Former Providence Captain Peter Laviolette Leads P-Bruins to Calder Cup in Record-Setting 1998-99 Campaign Editor’s note: NESN.com is asking Bruins fans to share their favorite Bruins memory. Al Daniel of Providence, R.I., shared the following moment.

In my young life, only one of my favorite sports teams has treated me to a championship thrill ride without casting a single moment of doubt or worry along the way.

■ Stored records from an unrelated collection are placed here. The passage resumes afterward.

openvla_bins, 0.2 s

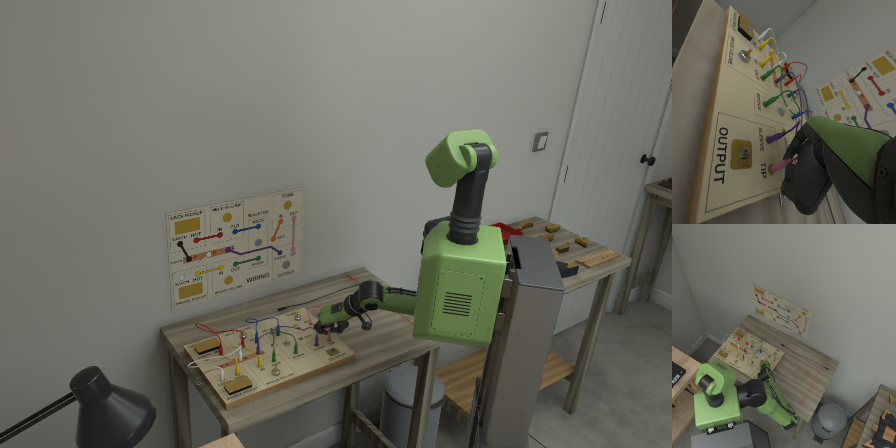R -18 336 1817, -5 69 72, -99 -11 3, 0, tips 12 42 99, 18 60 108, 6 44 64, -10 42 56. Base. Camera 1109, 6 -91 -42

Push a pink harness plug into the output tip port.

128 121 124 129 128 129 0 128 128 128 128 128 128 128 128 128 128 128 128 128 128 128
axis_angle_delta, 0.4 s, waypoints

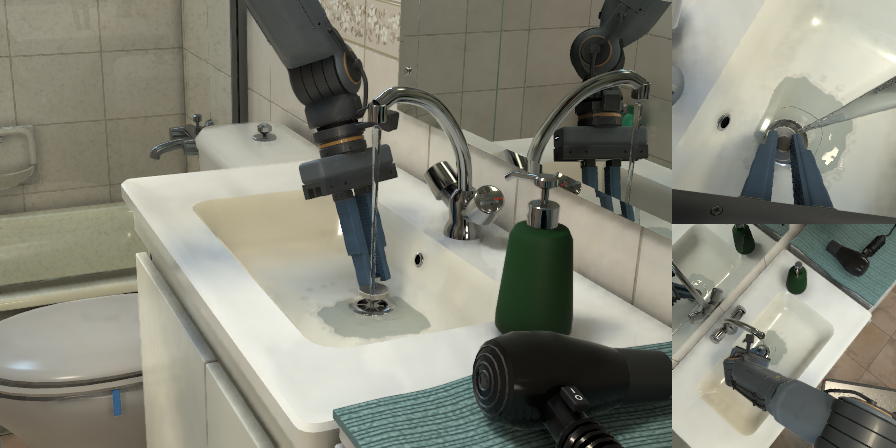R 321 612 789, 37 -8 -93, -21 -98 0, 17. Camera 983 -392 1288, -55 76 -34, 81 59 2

That team was the 1998-99 Providence Bruins, who all but thoroughly Zambonied the American Hockey League record books en route to their first Calder Cup title. (Kind of ironic, is it not, that in Wayne Gretzky’s final NHL season, a team would rewrite another hockey league’s record book in Gretzky-like fashion?)
 
What’s more, with former team captain Peter Laviolette behind the bench, the P-Bruins pulled off the ultimate District-Five-to-Ducks turnaround. A year after finishing last in the league at 19-49-12, they ran away with the 1999 regular season crown at 56-16-8.
 
From there, the Bruins won each playoff round in assertive fashion, never trailing in a series nor allowing their adversary to force a rubber game. They vanquished Worcester in a best-of-five series, 3-1, swept Hartford in the division finals, teased Fredericton before polishing them off in six games, and then abolished Rochester in five games to take the Cup.
 
Only one thing taints this memory for me: my family had moved away from New England two years prior, rendering me unable to witness any of the historic run in person. But a title is a title. And as I followed this saga through the online edition of the Providence Journal, I satisfactorily managed to envision myself in what was then known as the Civic Center, which I had visited 13 times in four years before we moved.
 
The clinching game took place on June 13, 1999, 25 months to the date of my last live P-Bruins’ experience, and was played before the first Civic Center sellout since the team’s initial years earlier in the decade. Knowing that left me with the warm notion that the seat I used to bid a teary, bittersweet farewell to my home state team was now being used by an equally passionate Bruins buff to celebrate this milestone.
 
Nearly a decade later, I returned to the Ocean State upon enrolling at Providence College. Naturally, the Civic Center is a whole new facility with its new moniker (the Dunkin Donuts Center) and its new-and-improved scoreboard and concourses.
 
But of all the building’s new additives since my previous tenure as a Rhode Islander, the one I can’t take enough glances at is the black banner with a Spoked-P and “1998-99 Calder Cup Champions” in radiant gold lettering.
 
Just my luck, I have come back at a time when the P-Bruins miss the playoffs in consecutive years for the first time in team history. But at least we now have a chance to witness another milestone. Seven members of the Boston Bruins are now vying to become the first Providence graduates to hoist the Stanley Cup while wearing Black and Gold sweaters.
 
If that happens, I once again could not care less if I experience it in person or not. Fans cheer from whatever distance they must.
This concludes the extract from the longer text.